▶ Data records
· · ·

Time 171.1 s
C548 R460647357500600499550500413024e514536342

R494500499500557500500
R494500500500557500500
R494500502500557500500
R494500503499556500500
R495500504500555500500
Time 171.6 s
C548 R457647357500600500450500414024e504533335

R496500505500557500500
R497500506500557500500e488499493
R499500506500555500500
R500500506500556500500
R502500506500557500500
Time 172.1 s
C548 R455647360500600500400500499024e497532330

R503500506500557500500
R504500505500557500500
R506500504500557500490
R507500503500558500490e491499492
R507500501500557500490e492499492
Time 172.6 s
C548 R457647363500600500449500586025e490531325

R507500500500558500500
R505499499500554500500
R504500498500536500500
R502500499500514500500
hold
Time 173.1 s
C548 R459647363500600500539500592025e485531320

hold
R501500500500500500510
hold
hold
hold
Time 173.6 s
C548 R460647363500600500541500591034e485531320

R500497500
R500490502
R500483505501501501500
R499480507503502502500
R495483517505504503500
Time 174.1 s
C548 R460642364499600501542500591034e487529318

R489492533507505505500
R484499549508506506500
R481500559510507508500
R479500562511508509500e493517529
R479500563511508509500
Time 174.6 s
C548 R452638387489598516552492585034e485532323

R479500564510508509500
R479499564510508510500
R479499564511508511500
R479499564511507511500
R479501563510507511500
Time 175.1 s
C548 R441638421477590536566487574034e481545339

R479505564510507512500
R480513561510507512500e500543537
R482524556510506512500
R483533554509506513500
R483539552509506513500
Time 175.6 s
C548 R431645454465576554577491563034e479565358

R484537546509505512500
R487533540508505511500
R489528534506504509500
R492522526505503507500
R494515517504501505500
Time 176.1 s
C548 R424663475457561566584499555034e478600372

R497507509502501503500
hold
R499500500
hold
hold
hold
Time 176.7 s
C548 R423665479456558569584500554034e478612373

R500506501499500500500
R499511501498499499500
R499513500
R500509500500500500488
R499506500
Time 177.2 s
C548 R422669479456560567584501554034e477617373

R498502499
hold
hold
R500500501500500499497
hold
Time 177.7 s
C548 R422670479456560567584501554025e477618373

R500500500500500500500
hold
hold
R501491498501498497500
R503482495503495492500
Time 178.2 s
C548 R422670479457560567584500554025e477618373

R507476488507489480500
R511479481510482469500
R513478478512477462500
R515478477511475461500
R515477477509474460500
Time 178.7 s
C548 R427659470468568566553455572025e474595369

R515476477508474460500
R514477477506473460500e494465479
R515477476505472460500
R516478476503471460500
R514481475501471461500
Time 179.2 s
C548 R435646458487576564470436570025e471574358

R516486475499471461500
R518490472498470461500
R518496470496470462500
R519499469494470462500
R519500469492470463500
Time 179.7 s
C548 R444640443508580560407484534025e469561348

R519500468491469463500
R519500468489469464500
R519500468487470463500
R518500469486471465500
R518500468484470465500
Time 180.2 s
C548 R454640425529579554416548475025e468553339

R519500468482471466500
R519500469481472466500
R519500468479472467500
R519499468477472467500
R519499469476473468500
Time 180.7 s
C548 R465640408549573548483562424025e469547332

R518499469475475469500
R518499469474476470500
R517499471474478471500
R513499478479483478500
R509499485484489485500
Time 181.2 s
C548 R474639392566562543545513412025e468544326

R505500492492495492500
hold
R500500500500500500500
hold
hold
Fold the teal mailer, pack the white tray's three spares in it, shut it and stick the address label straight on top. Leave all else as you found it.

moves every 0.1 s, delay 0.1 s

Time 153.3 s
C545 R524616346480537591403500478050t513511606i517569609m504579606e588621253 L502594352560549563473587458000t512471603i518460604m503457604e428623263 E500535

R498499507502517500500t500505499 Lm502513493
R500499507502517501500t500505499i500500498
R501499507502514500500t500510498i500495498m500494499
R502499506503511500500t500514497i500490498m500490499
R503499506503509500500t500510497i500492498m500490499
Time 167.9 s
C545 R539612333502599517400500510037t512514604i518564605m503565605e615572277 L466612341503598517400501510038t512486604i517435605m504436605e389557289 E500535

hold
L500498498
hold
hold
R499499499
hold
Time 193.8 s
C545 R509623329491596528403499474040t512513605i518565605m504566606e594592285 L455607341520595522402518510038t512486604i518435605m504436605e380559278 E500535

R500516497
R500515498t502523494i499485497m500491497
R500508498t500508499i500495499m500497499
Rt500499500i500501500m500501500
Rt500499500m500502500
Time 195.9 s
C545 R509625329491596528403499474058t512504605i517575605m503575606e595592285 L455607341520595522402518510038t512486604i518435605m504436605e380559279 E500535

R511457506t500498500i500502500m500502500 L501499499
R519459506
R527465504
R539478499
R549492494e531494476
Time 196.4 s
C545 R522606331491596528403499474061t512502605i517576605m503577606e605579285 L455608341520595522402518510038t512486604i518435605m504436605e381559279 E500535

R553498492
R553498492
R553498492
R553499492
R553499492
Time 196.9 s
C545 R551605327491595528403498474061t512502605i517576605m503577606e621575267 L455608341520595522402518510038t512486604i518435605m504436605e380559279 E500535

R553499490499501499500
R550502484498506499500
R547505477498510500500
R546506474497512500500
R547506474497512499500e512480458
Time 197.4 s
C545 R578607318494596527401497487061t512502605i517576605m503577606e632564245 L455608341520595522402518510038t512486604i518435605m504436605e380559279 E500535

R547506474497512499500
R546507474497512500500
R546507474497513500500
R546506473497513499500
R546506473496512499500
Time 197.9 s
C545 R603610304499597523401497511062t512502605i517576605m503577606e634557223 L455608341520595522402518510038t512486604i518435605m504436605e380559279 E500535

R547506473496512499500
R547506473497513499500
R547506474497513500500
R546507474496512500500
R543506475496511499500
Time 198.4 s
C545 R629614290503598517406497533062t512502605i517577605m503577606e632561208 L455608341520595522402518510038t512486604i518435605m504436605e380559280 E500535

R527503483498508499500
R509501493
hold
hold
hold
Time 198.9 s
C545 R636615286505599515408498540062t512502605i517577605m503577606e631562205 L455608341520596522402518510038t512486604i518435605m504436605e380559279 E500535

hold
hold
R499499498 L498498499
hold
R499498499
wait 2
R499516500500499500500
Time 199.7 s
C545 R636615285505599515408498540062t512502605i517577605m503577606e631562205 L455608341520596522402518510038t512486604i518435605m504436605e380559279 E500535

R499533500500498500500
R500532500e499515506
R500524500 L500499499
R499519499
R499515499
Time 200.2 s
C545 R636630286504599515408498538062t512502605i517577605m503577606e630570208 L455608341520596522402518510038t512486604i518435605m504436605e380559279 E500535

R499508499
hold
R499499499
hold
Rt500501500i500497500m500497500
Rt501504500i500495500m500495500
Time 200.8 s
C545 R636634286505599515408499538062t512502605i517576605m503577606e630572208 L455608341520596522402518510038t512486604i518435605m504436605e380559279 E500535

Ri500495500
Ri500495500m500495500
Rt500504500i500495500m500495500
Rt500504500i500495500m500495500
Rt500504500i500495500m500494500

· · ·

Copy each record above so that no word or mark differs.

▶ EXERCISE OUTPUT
Time 171.1 s
C548 R460647357500600499550500413024e514536342

R494500499500557500500
R494500500500557500500
R494500502500557500500
R494500503499556500500
R495500504500555500500
Time 171.6 s
C548 R457647357500600500450500414024e504533335

R496500505500557500500
R497500506500557500500e488499493
R499500506500555500500
R500500506500556500500
R502500506500557500500
Time 172.1 s
C548 R455647360500600500400500499024e497532330

R503500506500557500500
R504500505500557500500
R506500504500557500490
R507500503500558500490e491499492
R507500501500557500490e492499492
Time 172.6 s
C548 R457647363500600500449500586025e490531325

R507500500500558500500
R505499499500554500500
R504500498500536500500
R502500499500514500500
hold
Time 173.1 s
C548 R459647363500600500539500592025e485531320

hold
R501500500500500500510
hold
hold
hold
Time 173.6 s
C548 R460647363500600500541500591034e485531320

R500497500
R500490502
R500483505501501501500
R499480507503502502500
R495483517505504503500
Time 174.1 s
C548 R460642364499600501542500591034e487529318

R489492533507505505500
R484499549508506506500
R481500559510507508500
R479500562511508509500e493517529
R479500563511508509500
Time 174.6 s
C548 R452638387489598516552492585034e485532323

R479500564510508509500
R479499564510508510500
R479499564511508511500
R479499564511507511500
R479501563510507511500
Time 175.1 s
C548 R441638421477590536566487574034e481545339

R479505564510507512500
R480513561510507512500e500543537
R482524556510506512500
R483533554509506513500
R483539552509506513500
Time 175.6 s
C548 R431645454465576554577491563034e479565358

R484537546509505512500
R487533540508505511500
R489528534506504509500
R492522526505503507500
R494515517504501505500
Time 176.1 s
C548 R424663475457561566584499555034e478600372

R497507509502501503500
hold
R499500500
hold
hold
hold
Time 176.7 s
C548 R423665479456558569584500554034e478612373

R500506501499500500500
R499511501498499499500
R499513500
R500509500500500500488
R499506500
Time 177.2 s
C548 R422669479456560567584501554034e477617373

R498502499
hold
hold
R500500501500500499497
hold
Time 177.7 s
C548 R422670479456560567584501554025e477618373

R500500500500500500500
hold
hold
R501491498501498497500
R503482495503495492500
Time 178.2 s
C548 R422670479457560567584500554025e477618373

R507476488507489480500
R511479481510482469500
R513478478512477462500
R515478477511475461500
R515477477509474460500
Time 178.7 s
C548 R427659470468568566553455572025e474595369

R515476477508474460500
R514477477506473460500e494465479
R515477476505472460500
R516478476503471460500
R514481475501471461500
Time 179.2 s
C548 R435646458487576564470436570025e471574358

R516486475499471461500
R518490472498470461500
R518496470496470462500
R519499469494470462500
R519500469492470463500
Time 179.7 s
C548 R444640443508580560407484534025e469561348

R519500468491469463500
R519500468489469464500
R519500468487470463500
R518500469486471465500
R518500468484470465500
Time 180.2 s
C548 R454640425529579554416548475025e468553339

R519500468482471466500
R519500469481472466500
R519500468479472467500
R519499468477472467500
R519499469476473468500
Time 180.7 s
C548 R465640408549573548483562424025e469547332

R518499469475475469500
R518499469474476470500
R517499471474478471500
R513499478479483478500
R509499485484489485500
Time 181.2 s
C548 R474639392566562543545513412025e468544326

R505500492492495492500
hold
R500500500500500500500
hold
hold
Fold the teal mailer, pack the white tray's three spares in it, shut it and stick the address label straight on top. Leave all else as you found it.

moves every 0.1 s, delay 0.1 s

Time 153.3 s
C545 R524616346480537591403500478050t513511606i517569609m504579606e588621253 L502594352560549563473587458000t512471603i518460604m503457604e428623263 E500535

R498499507502517500500t500505499 Lm502513493
R500499507502517501500t500505499i500500498
R501499507502514500500t500510498i500495498m500494499
R502499506503511500500t500514497i500490498m500490499
R503499506503509500500t500510497i500492498m500490499
Time 167.9 s
C545 R539612333502599517400500510037t512514604i518564605m503565605e615572277 L466612341503598517400501510038t512486604i517435605m504436605e389557289 E500535

hold
L500498498
hold
hold
R499499499
hold
Time 193.8 s
C545 R509623329491596528403499474040t512513605i518565605m504566606e594592285 L455607341520595522402518510038t512486604i518435605m504436605e380559278 E500535

R500516497
R500515498t502523494i499485497m500491497
R500508498t500508499i500495499m500497499
Rt500499500i500501500m500501500
Rt500499500m500502500
Time 195.9 s
C545 R509625329491596528403499474058t512504605i517575605m503575606e595592285 L455607341520595522402518510038t512486604i518435605m504436605e380559279 E500535

R511457506t500498500i500502500m500502500 L501499499
R519459506
R527465504
R539478499
R549492494e531494476
Time 196.4 s
C545 R522606331491596528403499474061t512502605i517576605m503577606e605579285 L455608341520595522402518510038t512486604i518435605m504436605e381559279 E500535

R553498492
R553498492
R553498492
R553499492
R553499492
Time 196.9 s
C545 R551605327491595528403498474061t512502605i517576605m503577606e621575267 L455608341520595522402518510038t512486604i518435605m504436605e380559279 E500535

R553499490499501499500
R550502484498506499500
R547505477498510500500
R546506474497512500500
R547506474497512499500e512480458
Time 197.4 s
C545 R578607318494596527401497487061t512502605i517576605m503577606e632564245 L455608341520595522402518510038t512486604i518435605m504436605e380559279 E500535

R547506474497512499500
R546507474497512500500
R546507474497513500500
R546506473497513499500
R546506473496512499500
Time 197.9 s
C545 R603610304499597523401497511062t512502605i517576605m503577606e634557223 L455608341520595522402518510038t512486604i518435605m504436605e380559279 E500535

R547506473496512499500
R547506473497513499500
R547506474497513500500
R546507474496512500500
R543506475496511499500
Time 198.4 s
C545 R629614290503598517406497533062t512502605i517577605m503577606e632561208 L455608341520595522402518510038t512486604i518435605m504436605e380559280 E500535

R527503483498508499500
R509501493
hold
hold
hold
Time 198.9 s
C545 R636615286505599515408498540062t512502605i517577605m503577606e631562205 L455608341520596522402518510038t512486604i518435605m504436605e380559279 E500535

hold
hold
R499499498 L498498499
hold
R499498499
wait 2
R499516500500499500500
Time 199.7 s
C545 R636615285505599515408498540062t512502605i517577605m503577606e631562205 L455608341520596522402518510038t512486604i518435605m504436605e380559279 E500535

R499533500500498500500
R500532500e499515506
R500524500 L500499499
R499519499
R499515499
Time 200.2 s
C545 R636630286504599515408498538062t512502605i517577605m503577606e630570208 L455608341520596522402518510038t512486604i518435605m504436605e380559279 E500535

R499508499
hold
R499499499
hold
Rt500501500i500497500m500497500
Rt501504500i500495500m500495500
Time 200.8 s
C545 R636634286505599515408499538062t512502605i517576605m503577606e630572208 L455608341520596522402518510038t512486604i518435605m504436605e380559279 E500535

Ri500495500
Ri500495500m500495500
Rt500504500i500495500m500495500
Rt500504500i500495500m500495500
Rt500504500i500495500m500494500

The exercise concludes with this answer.